Using the approach, the researchers were able to express more than 2,000 proteins per slide in a microarray format. For the JPR study, they used 5,177 candidate proteins, measuring the levels of autoantibodies in sample serum to each of these proteins to determine any differences between cases and controls.

The effort, Anderson said, stemmed from a previous study in which she and her colleagues observed autoantibodies specific to the protein p53 in the serum of ovarian cancer patients.

"So what we wanted to do in this study was ask the broader question of [whether there were] autoantibodies to other proteins," she said. "We know from other studies that cancer patients can develop autoantibodies to a variety of different proteins."

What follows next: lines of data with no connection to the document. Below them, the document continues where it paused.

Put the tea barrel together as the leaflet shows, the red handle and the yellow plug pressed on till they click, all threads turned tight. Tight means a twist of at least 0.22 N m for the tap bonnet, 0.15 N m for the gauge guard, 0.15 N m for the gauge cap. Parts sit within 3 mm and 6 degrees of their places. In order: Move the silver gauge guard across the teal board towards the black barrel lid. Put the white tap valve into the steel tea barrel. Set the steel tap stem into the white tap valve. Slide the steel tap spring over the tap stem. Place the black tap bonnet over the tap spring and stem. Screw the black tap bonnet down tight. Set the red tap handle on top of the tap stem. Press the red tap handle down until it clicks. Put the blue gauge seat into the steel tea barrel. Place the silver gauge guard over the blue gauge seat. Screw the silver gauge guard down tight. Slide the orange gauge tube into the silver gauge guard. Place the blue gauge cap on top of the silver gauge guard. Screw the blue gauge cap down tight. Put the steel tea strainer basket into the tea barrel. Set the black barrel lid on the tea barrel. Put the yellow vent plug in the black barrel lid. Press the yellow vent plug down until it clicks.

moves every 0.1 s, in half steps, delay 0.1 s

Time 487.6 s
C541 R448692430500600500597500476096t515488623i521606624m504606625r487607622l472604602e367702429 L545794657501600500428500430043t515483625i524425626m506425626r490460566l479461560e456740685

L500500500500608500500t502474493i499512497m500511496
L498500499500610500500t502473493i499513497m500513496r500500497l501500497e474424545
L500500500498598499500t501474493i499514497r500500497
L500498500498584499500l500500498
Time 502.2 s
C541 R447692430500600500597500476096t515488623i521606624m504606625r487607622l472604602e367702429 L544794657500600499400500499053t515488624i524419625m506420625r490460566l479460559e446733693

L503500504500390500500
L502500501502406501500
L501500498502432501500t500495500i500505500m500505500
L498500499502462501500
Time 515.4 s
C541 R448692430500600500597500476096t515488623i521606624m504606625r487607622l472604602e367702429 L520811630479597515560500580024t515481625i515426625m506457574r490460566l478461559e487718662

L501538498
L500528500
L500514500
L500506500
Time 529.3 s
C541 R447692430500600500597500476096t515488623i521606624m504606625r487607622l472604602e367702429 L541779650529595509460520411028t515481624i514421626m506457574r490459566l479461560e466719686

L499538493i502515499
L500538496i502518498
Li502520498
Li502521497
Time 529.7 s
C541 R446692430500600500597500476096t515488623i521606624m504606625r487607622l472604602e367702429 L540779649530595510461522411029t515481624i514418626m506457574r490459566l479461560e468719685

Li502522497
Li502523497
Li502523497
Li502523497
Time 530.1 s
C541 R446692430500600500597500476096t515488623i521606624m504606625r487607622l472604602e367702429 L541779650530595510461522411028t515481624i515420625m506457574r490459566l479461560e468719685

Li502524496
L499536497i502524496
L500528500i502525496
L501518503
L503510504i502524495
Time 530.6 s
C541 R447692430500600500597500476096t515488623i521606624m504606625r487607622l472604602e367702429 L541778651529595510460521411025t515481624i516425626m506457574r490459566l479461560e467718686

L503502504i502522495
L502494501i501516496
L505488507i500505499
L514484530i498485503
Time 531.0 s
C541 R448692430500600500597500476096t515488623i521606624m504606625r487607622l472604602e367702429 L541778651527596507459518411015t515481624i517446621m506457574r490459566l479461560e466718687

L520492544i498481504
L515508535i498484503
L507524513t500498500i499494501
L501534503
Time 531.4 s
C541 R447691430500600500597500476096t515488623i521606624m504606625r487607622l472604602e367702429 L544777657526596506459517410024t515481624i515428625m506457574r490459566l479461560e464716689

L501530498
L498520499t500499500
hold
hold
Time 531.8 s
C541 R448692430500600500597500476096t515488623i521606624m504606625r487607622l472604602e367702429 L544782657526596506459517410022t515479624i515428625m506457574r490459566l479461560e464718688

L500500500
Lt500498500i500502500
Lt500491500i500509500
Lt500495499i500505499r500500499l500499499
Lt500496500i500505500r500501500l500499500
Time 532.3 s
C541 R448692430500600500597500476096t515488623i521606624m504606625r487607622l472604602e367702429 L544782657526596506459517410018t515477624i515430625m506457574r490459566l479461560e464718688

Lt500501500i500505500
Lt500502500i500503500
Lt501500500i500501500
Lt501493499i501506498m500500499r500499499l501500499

However, Anderson noted, "we don't yet understand the rules by which some proteins are immunogenic and some are not – why some induce immune responses in some cancers and some don't. So we did an unbiased screen."

From the screen of 5,177 antigens, the researchers selected a subset of 741 promising antigens to test against new samples, ultimately identifying the final set of 12, which they again tested with a new set of samples consisting of 60 cases and 60 controls.

Compared to approaches like HealthTell's random-sequence peptide arrays, one possible advantage of the NAPPA approach is that full-length proteins with largely intact structures enable the researchers to present the autoantibodies with the same antigens they were directed against in actual human systems, Anderson said.

However, she added that she thought no one yet knew what would prove the best way of identifying autoantibody signatures in human serum, and that most likely there would not ultimately be a single best way.

"The antibody response is extremely diverse, and it can recognize both linear and conformational epitopes," she said. 

Anderson noted that for clinical purposes it will probably be desirable to move from the NAPPA platform to a more conventional format like ELISAs. In the JPR study the researchers tested the final panel of 12 proteins using a Luminex bead assay.